Wpis z mikrobloga

Antynatalisci wchodzą na tagi dotyczące dzieci, żeby szerzyć swoje poglądy. Także jak ja tu będę od czasu do czasu wspominał, że chorujecie przewlekle na zaburzenie psychiczne zwane depresją, przez co nie jesteście w stanie świadomie ocenić chęci posiadania dzieci, to wszytko będzie ok?

https://www.ipsos.com/pl-pl/badanie-szczescia-na-swiecie-polacy-sa-coraz-mniej-szczesliwi

Wg danych 3/4 ludzi na świecie jest szczęśliwych. Jak to możliwe? Przecież każdy miał cierpieć!

#antynatalizm
  • 110
  • Odpowiedz
  • 88
@Pleb12: Nie masz zielonego pojęcia czym zajmuje się antynatalizm. Nam chodzi właśnie o te 25%, które w rzeczywistości i tak będzie większym procentem bo ludzie lubią racjonalizację i wyparcie ale mniejsza z tym.

I nie, nie będzie ok bo my nie tagujemy naszych wpisów #natalizm. Czemu masz problem z tym, że pod wpisami dotyczącymi dzieci ktoś dyskutuje na temat dzieci? Twoje przekonania są aż tak kruche?
  • Odpowiedz
@Elec: Tag dzieci służy do rozmów o dzieciach, a nie straszeniu innych, obrażaniu tych którzy chcą mieć dzieci oraz do deprecjonowania chęci innych do posiadania dzieci.

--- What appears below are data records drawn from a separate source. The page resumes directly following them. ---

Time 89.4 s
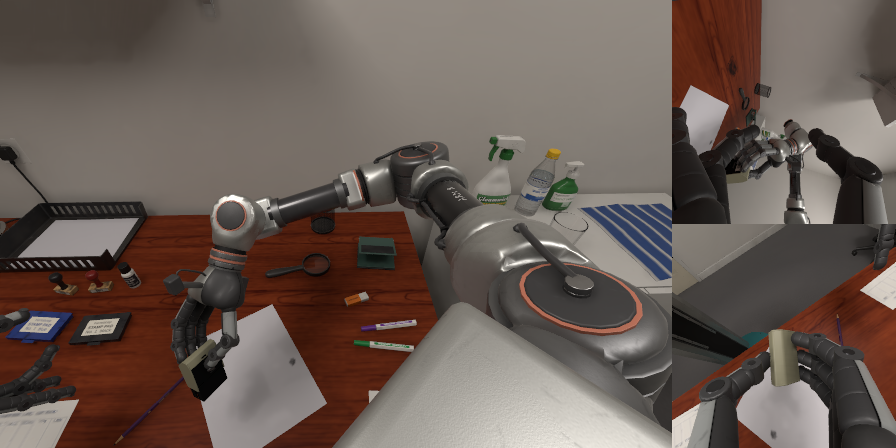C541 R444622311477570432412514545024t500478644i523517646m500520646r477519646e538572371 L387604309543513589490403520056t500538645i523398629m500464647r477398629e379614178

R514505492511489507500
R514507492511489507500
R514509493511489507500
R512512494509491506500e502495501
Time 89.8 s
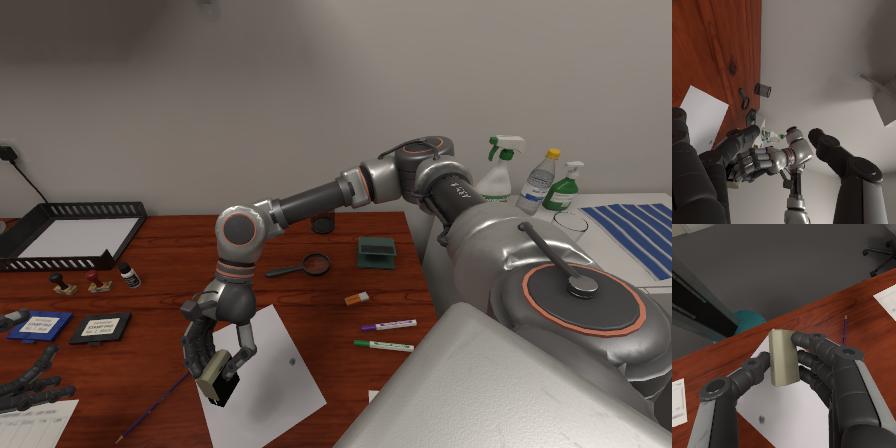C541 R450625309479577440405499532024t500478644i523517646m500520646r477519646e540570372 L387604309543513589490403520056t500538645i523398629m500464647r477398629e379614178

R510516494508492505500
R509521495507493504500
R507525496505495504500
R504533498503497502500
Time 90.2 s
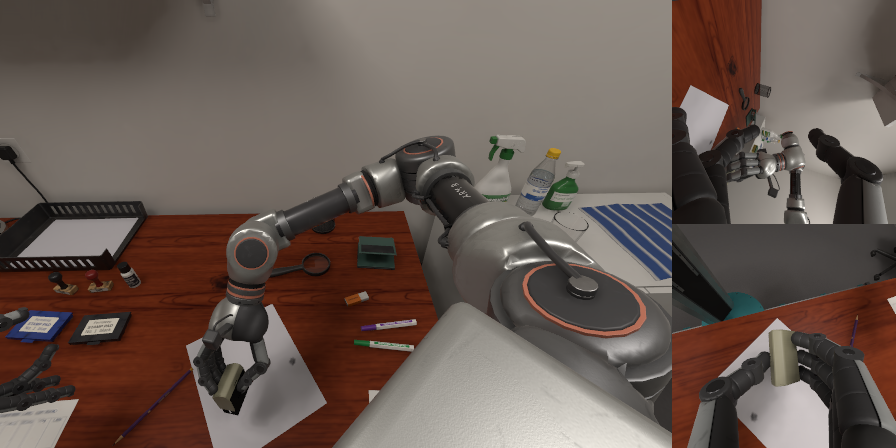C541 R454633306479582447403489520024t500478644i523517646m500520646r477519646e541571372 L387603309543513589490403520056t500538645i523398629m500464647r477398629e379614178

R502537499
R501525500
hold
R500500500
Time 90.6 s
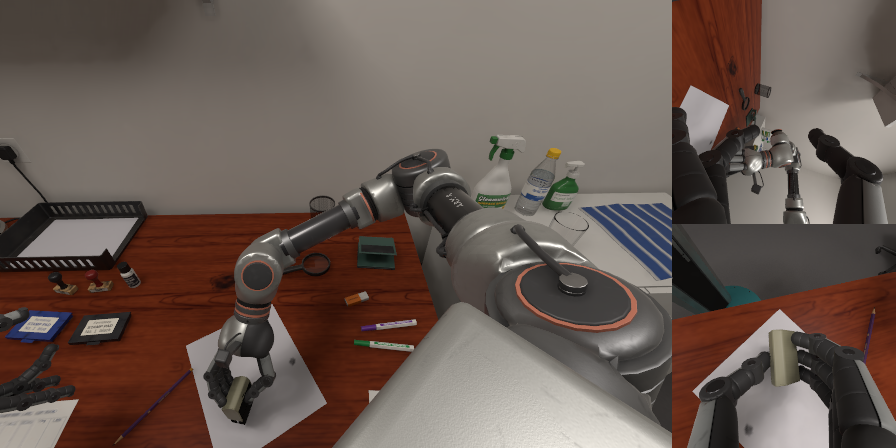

To czym zajmuje się antynatalista? Jesteście jak kiedyś wojujący ateiści. Normalni ludzie bez depresji świadomie nie chcą mieć dzieci i tyle. A antynatalisci muszą koniecznie uświadomić innych że mając inne zdanie robią źle. To jest problem. Może oprócz depresji dochodzi jakiś narcyzm?
  • Odpowiedz
@szzzzzz: Ruch Wojujących antynatalistów z depresją rośnie w siłę. Ale nie dziwię się. Pod takimi rządami to normalne że nam spadło. 3/4 tak czy inaczej jest szczęśliwych
  • Odpowiedz
@choochoomotherfucker: Byłaś się badać? Może nie każdy. Można nie wierzyć w Boga, a można nie wierzyć i na siłę uświadamiać innych. Jeżeli jesteś tą drugą, to coś z tobą nie tak, ale wierzę, że są normalni ludzie, którzy po prostu nie chcą mieć dzieci, źle nie czują potrzeby wciskania swojego światopoglądu innym.
  • Odpowiedz
@Pleb12

Normalni ludzie bez depresji świadomie nie chcą mieć dzieci i tyle. A antynatalisci muszą koniecznie uświadomić innych że mając inne zdanie robią źle.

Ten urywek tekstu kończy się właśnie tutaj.